Penetapan lokasi pemindahan ibu kota negara kini tinggal menghitung hari. Kaltim, Kalteng, dan Kalsel adalah tiga kandidat tersisa. Ketiga provinsi itu punya kans yang sama.
SAMARINDA-Kaltim sedikit bisa berbangga diri. Sebab dari waktu ke waktu, Presiden Joko Widodo (Jokowi) kerap memberikan perhatian khusus dalam setiap pidatonya. Di sisi lain, dibandingkan Kalteng dan Kalsel, Kaltim disebut jauh lebih siap. Karena sudah banyak memiliki infrastruktur penunjang.
Beberapa informasi itu terungkap dalam acara seminar nasional bertemakan “Kesiapan Kaltim terhadap Pemindahan Ibu Kota Negara RI” yang digelar di Pendopo Odah Etam, Jalan Gajah Mada, Samarinda, Sabtu (27/7).
Direktur Perkotaan, Perumahan, dan Permukiman, Kementerian Perencanaan Pembangunan (PPN)/Bappenas RI, Tri Dewi Virgiyanti yang hadir pada acara itu berujar, kajian pemindahan ibu kota negara memang belum mengerucut ke salah satu daerah. Kajian yang dilakukan Badan Perencanaan Pembangunan Nasional (Bappenas) masih melingkupi Kalteng, Kalsel, dan Kaltim.
Selain itu, keputusan akhir dari kajian yang dilakukan Bappenas akan diputuskan Presiden Jokowi.

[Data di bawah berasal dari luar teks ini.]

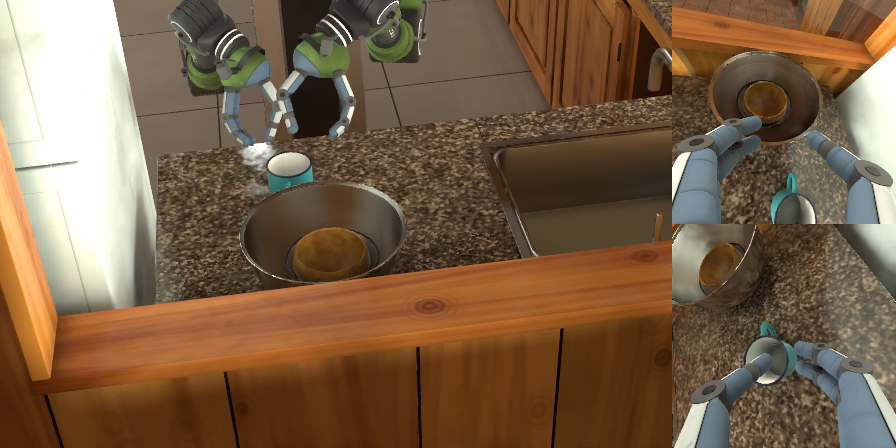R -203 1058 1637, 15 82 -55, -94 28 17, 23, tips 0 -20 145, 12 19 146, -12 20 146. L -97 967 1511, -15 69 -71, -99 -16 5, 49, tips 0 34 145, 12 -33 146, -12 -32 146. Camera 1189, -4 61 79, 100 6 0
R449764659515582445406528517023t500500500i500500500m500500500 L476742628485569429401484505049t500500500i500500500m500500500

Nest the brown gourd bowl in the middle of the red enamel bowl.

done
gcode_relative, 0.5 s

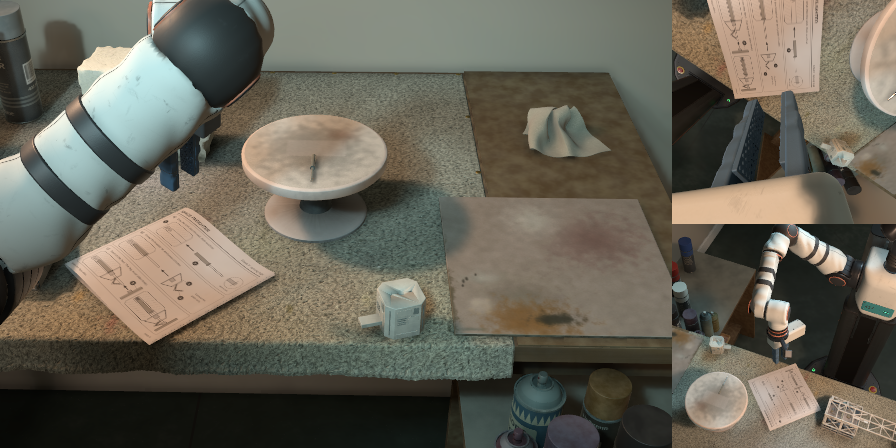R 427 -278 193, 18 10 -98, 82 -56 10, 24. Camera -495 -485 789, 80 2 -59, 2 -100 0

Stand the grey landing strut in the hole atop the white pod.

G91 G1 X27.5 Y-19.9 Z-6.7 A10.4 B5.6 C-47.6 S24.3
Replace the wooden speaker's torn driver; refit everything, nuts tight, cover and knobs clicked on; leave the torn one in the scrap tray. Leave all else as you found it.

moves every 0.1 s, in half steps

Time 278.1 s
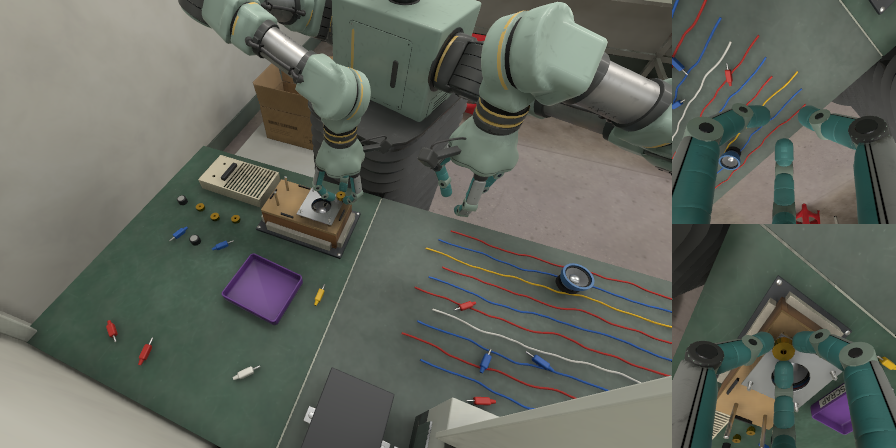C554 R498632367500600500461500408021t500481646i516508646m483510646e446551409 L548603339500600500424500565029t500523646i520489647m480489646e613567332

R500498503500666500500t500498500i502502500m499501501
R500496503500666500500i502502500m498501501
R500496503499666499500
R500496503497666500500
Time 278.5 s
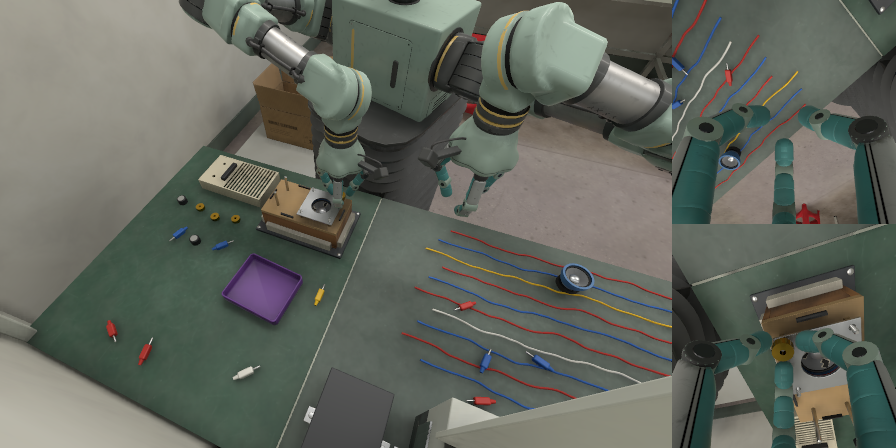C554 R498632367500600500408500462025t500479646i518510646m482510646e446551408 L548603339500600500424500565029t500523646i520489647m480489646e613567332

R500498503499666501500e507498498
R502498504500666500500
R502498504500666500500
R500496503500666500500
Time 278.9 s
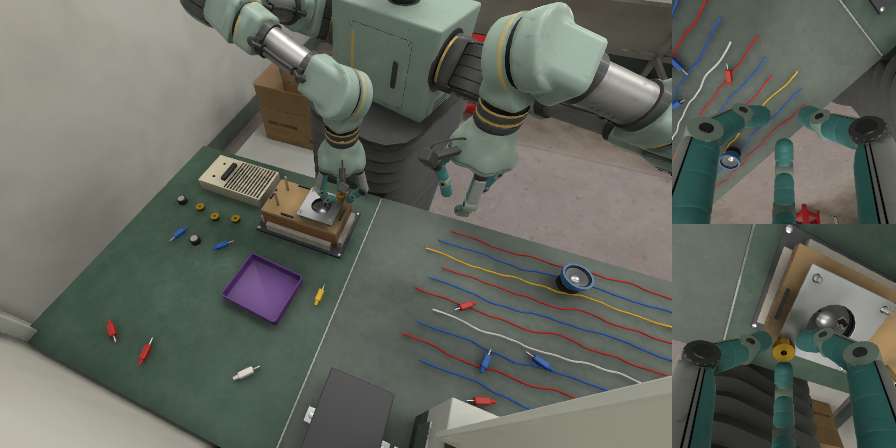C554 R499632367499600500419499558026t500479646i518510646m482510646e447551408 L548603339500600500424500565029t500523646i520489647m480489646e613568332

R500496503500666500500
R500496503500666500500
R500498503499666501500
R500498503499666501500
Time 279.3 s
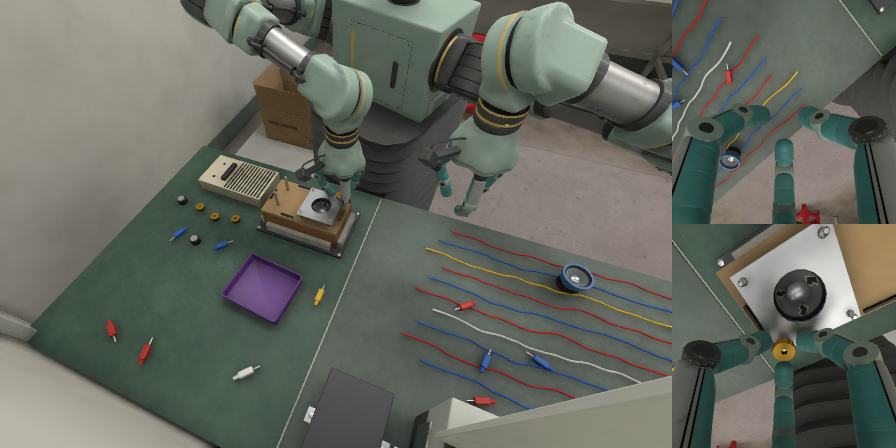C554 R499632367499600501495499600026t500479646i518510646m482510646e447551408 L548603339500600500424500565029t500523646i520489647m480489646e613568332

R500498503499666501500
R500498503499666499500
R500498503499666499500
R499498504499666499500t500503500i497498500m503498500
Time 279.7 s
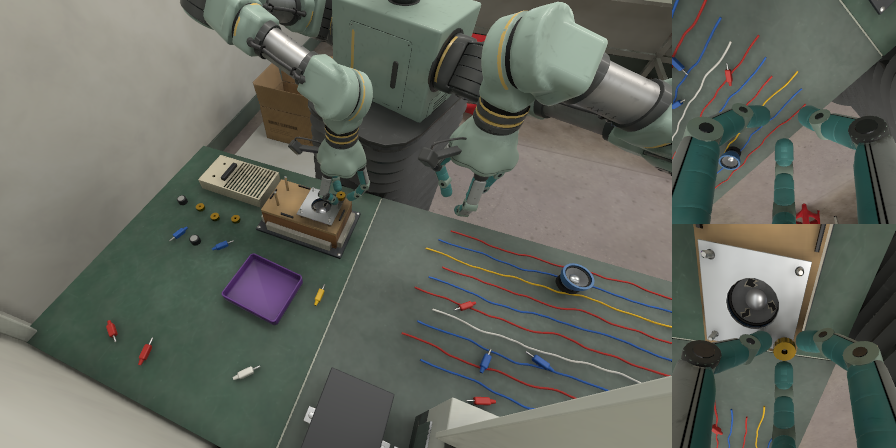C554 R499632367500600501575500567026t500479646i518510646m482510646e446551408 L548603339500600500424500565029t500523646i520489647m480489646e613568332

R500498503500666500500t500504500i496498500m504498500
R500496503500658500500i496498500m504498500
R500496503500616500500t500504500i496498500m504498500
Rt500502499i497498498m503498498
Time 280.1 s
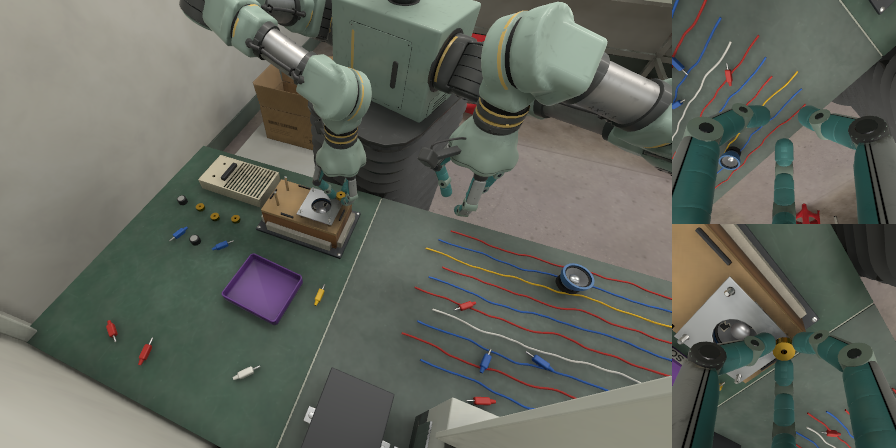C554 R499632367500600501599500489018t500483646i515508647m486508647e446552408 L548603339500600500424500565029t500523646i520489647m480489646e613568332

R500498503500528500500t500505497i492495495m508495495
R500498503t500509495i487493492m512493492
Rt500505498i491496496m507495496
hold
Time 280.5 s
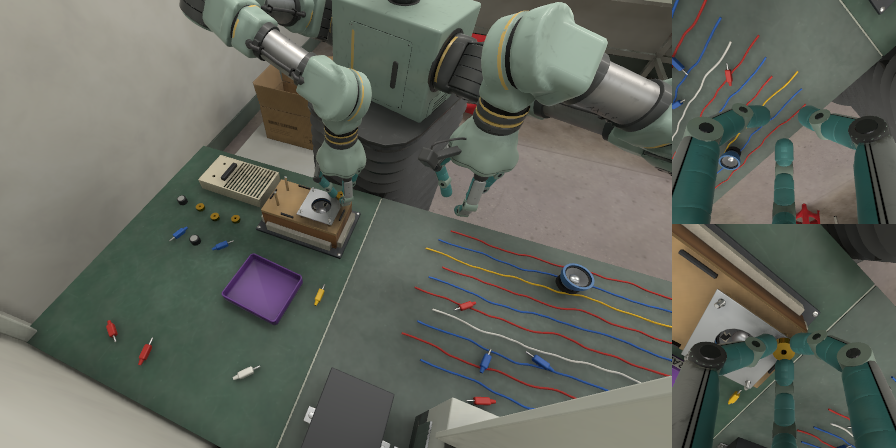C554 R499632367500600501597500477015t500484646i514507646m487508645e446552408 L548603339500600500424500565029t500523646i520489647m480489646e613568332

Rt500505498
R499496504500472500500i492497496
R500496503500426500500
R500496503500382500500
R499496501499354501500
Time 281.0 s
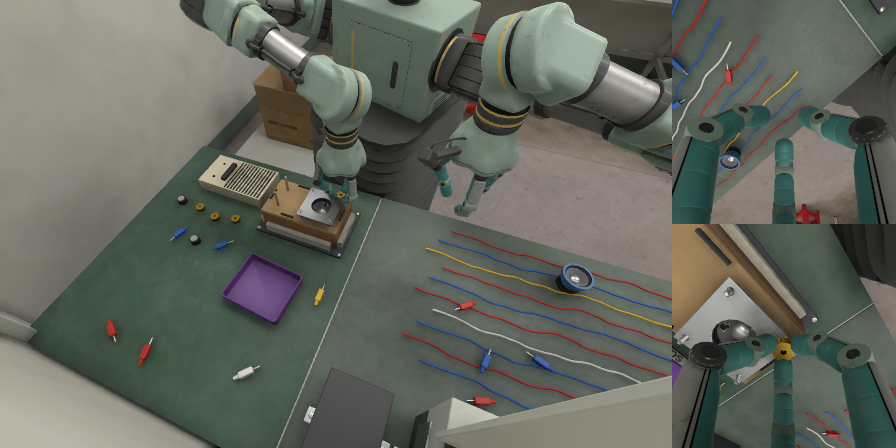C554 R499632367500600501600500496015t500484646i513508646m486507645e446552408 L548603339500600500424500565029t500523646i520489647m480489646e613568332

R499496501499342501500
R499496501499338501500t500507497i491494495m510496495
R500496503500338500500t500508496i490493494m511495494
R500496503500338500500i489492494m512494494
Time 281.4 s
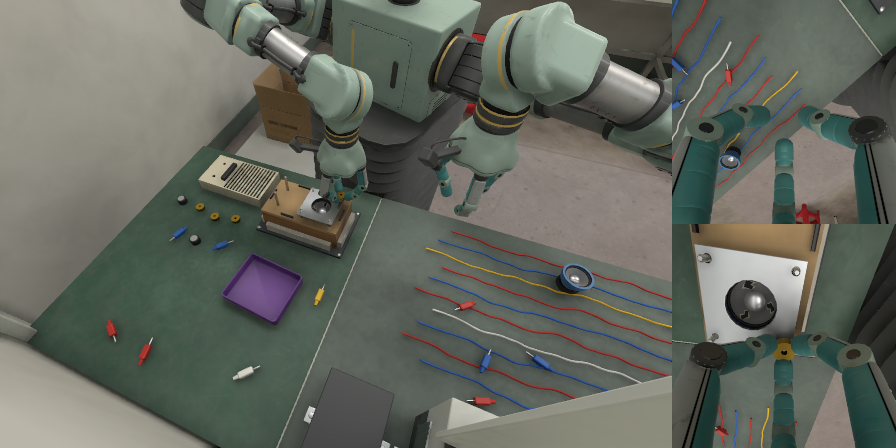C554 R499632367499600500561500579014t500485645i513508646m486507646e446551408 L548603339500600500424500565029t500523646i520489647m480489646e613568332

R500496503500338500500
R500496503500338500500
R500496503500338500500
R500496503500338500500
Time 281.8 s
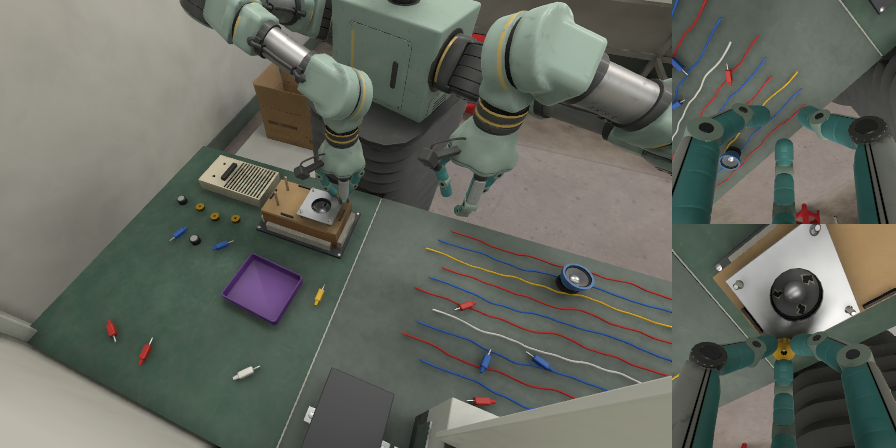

Meski belum berani memastikan, Tri menyebut, kemungkinan besar keputusan lokasi ibu kota negara disampaikan pada Agustus mendatang. Paling lambat Desember 2019.
“Keputusan akhirnya di tangan presiden. Keputusan itu sebenarnya enggak mesti menunggu akhir tahun. Bisa juga lebih awal. Bergantung dari kesiapan kajian yang kami lakukan di Bappenas,” terangnya.
Kajian lokasi pemindahan pusat pemerintahan akan disampaikan pertengahan Agustus. Namun jika dinilai masih ada kekurangan, maka kajian itu akan dilengkapi sampai awal Desember mendatang. Hasilnya akan langsung diumumkan.
Sesuai jadwal, pemindahan ibu kota negara paling lambat dilakukan awal 2024. Dua tahun sebelum itu, atau pada 2021-2022, pembangunan fisik sudah bisa dilaksanakan. Pembangunan akan dilakukan bertahap, menyesuaikan dengan proses pemindahan 1,5 juta penduduk dari Jakarta ke ibu kota yang baru.
“Semua lokasi masing-masing memiliki keunggulan dan kekurangan. Kami sedang mempertimbangkan mana yang paling tepat. Karena memang enggak mudah mencari lokasi yang paling aman dan bebas bencana,” tuturnya.
Meski begitu, diakui Tri, pemindahan ibu kota negara tidak melulu melihat aspek teknis. Tetapi juga melibatkan keputusan-keputusan politik. Baik eksekutif maupun legislatif sama-sama memiliki peran dalam rencana pemindahan pusat pemerintahan tersebut.
“Semuanya pasti melewati proses politik. Karena kalau ibu kota dipindah, maka harus mengganti undang-undang. Sejauh ini, untuk ketiga gubernur (Kalsel, Kalteng, dan Kaltim), seingat saya sudah bertemu dengan presiden,” cakap dia.
Tri menambahkan, pemindahan ibu kota negara setidaknya akan menelan dana sekitar Rp 150 sampai Rp 160 triliun. Sumber anggaran itu tidak hanya dari APBN. Tetapi juga berasal dari pihak swasta dan kerja sama pemerintah dengan swasta.
Kemungkinan besar, partisipasi APBN di megaproyek itu hanya 20 persen. Sekitar 50 persen akan dibiayai swasta dan 30 persen sisanya bersumber dari kerja sama pemerintah dan swasta. “Ketiga skema itu yang akan digunakan,” sebut Tri.
Sementara itu, Wakil Gubernur (Wagub) Kaltim Hadi Mulyadi yang hadir pada acara itu tidak ingin ngotot meminta agar ibu kota negara dipindah ke Benua Etam. Dia memilih memercayakan dan menyerahkan hasil kajiannya kepada Bappenas.